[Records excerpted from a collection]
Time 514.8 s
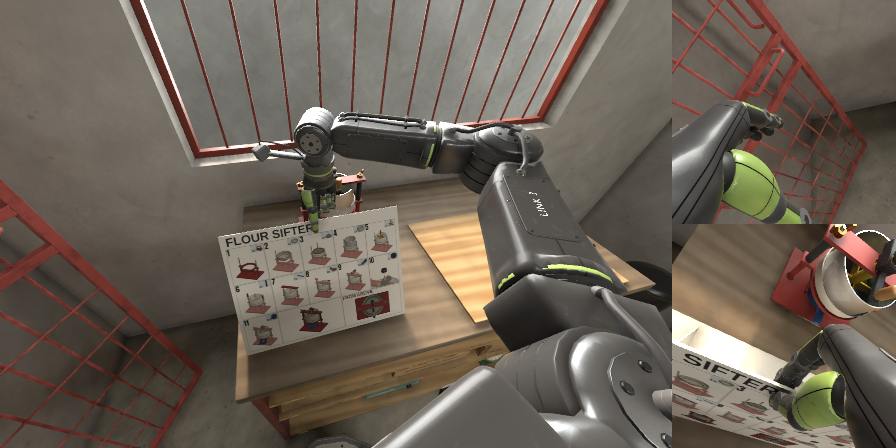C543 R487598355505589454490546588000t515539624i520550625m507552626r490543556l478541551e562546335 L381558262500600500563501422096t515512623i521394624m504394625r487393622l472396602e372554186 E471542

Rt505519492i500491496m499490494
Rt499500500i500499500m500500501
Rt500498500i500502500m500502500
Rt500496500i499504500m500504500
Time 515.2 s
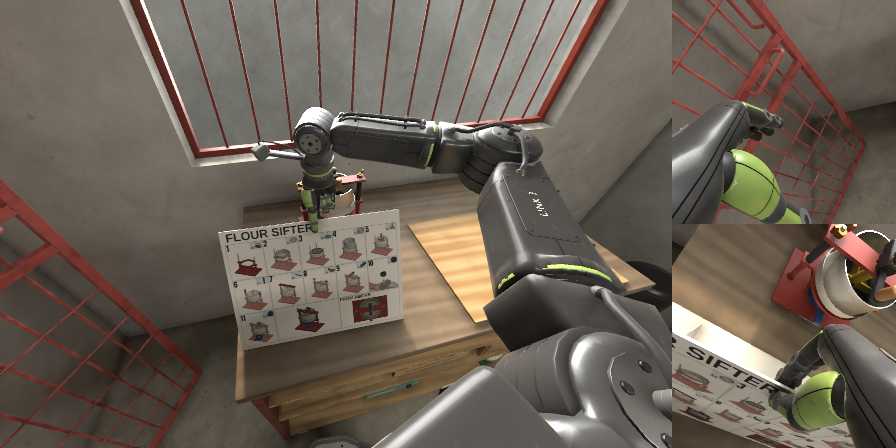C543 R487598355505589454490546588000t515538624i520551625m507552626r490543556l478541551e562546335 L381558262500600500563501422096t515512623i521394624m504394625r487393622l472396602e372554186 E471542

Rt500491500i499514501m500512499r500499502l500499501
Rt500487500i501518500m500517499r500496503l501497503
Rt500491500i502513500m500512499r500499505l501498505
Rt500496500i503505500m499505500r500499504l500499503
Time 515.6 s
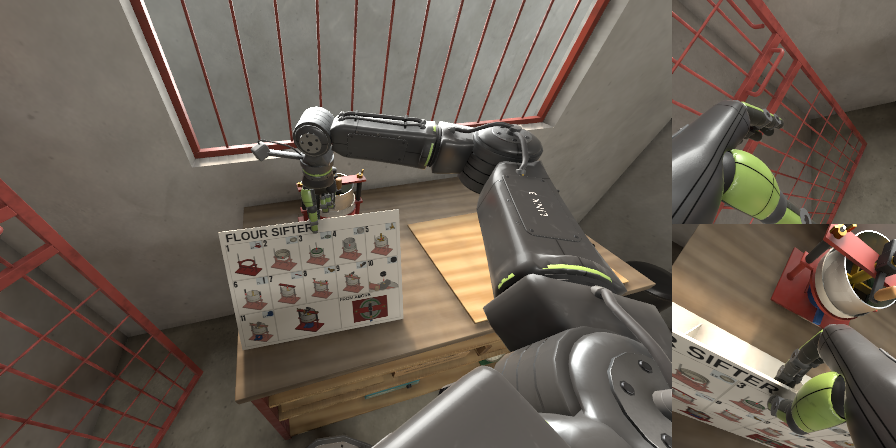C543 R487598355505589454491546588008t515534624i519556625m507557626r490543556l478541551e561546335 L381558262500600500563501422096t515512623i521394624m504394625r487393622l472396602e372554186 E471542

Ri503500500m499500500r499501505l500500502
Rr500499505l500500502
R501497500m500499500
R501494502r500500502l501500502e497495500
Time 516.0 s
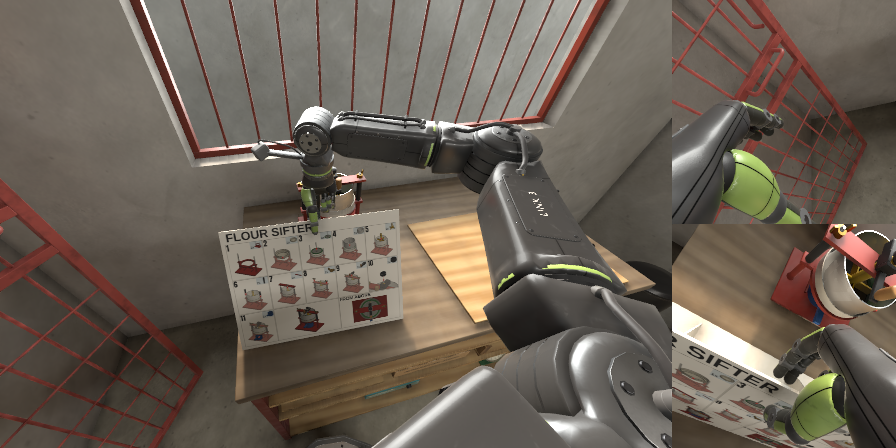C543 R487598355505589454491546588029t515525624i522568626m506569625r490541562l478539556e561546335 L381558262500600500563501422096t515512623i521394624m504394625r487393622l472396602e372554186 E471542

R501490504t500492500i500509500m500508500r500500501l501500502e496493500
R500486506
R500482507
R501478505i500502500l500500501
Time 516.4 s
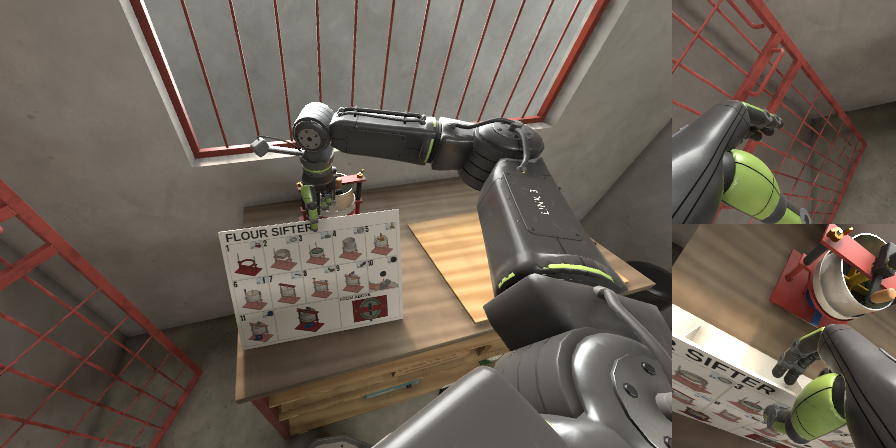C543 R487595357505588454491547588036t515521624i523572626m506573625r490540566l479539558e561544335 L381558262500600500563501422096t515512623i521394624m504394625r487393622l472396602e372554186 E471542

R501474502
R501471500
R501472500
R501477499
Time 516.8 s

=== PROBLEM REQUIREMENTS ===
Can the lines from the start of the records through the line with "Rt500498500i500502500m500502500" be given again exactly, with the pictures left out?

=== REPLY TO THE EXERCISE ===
Time 514.8 s
C543 R487598355505589454490546588000t515539624i520550625m507552626r490543556l478541551e562546335 L381558262500600500563501422096t515512623i521394624m504394625r487393622l472396602e372554186 E471542

Rt505519492i500491496m499490494
Rt499500500i500499500m500500501
Rt500498500i500502500m500502500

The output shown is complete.